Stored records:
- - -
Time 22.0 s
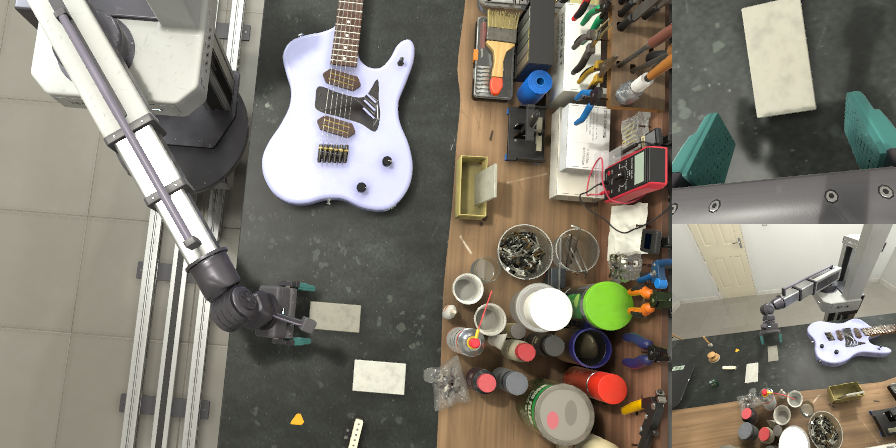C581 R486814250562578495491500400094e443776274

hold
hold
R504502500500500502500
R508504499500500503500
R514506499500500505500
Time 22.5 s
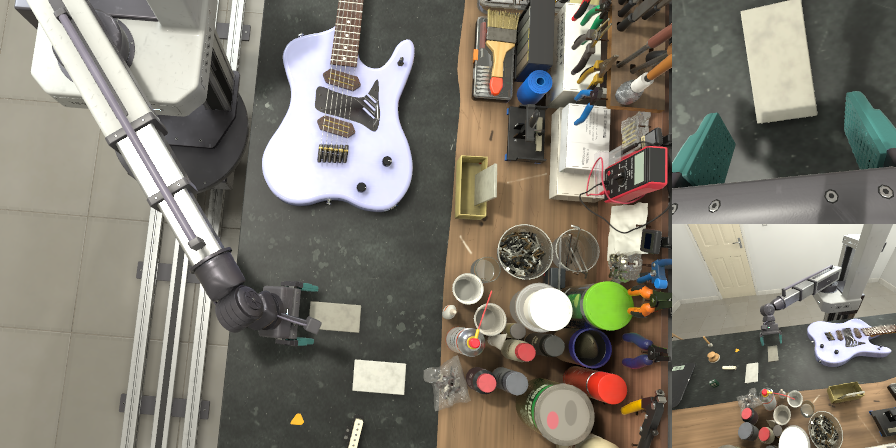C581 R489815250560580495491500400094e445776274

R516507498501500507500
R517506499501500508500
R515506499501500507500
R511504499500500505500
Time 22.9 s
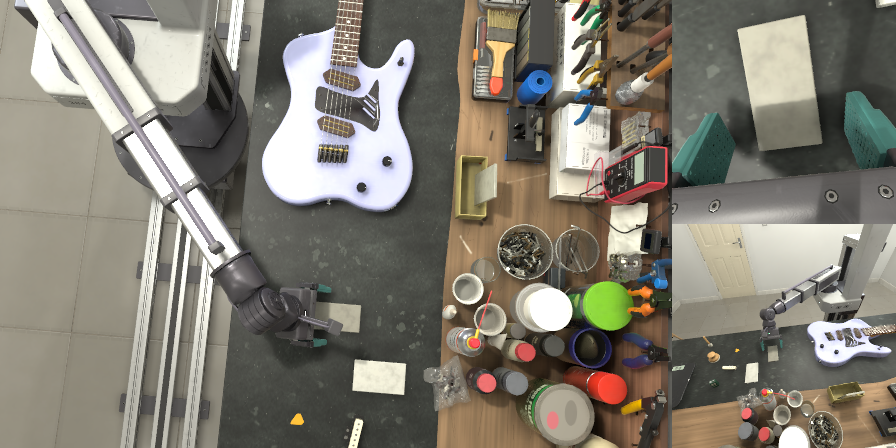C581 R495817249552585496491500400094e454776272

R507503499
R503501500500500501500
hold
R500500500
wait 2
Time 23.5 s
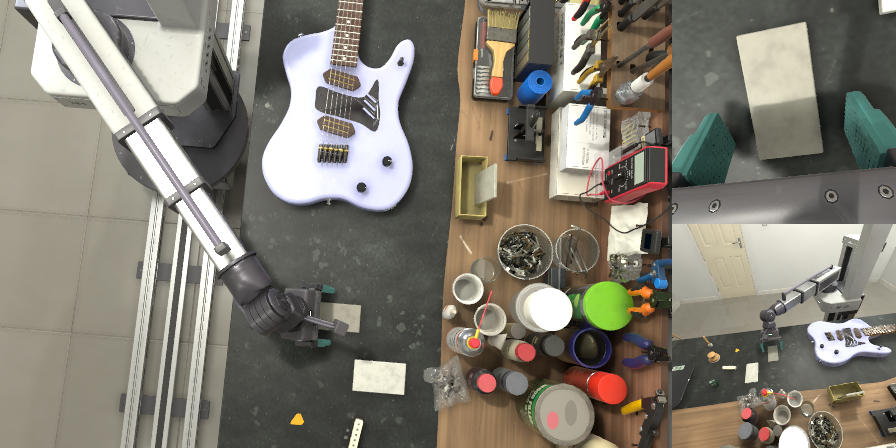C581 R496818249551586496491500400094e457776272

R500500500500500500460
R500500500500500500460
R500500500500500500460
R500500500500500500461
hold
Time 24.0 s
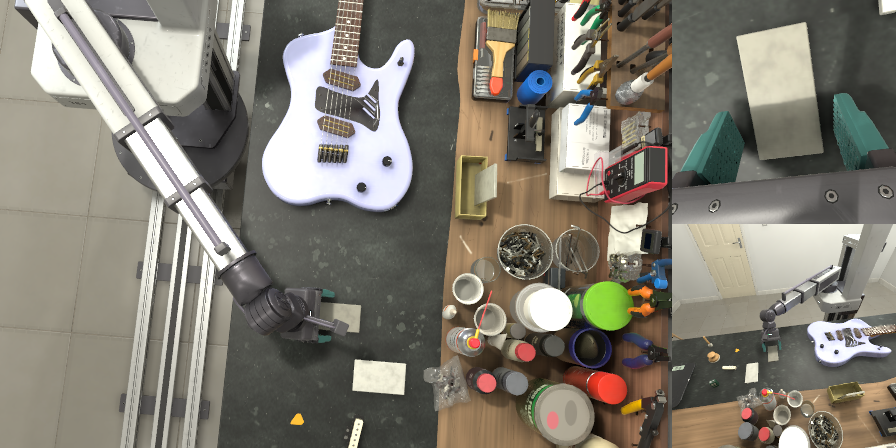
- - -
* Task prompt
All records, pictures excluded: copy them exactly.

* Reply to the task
Time 22.0 s
C581 R486814250562578495491500400094e443776274

hold
hold
R504502500500500502500
R508504499500500503500
R514506499500500505500
Time 22.5 s
C581 R489815250560580495491500400094e445776274

R516507498501500507500
R517506499501500508500
R515506499501500507500
R511504499500500505500
Time 22.9 s
C581 R495817249552585496491500400094e454776272

R507503499
R503501500500500501500
hold
R500500500
wait 2
Time 23.5 s
C581 R496818249551586496491500400094e457776272

R500500500500500500460
R500500500500500500460
R500500500500500500460
R500500500500500500461
hold
Time 24.0 s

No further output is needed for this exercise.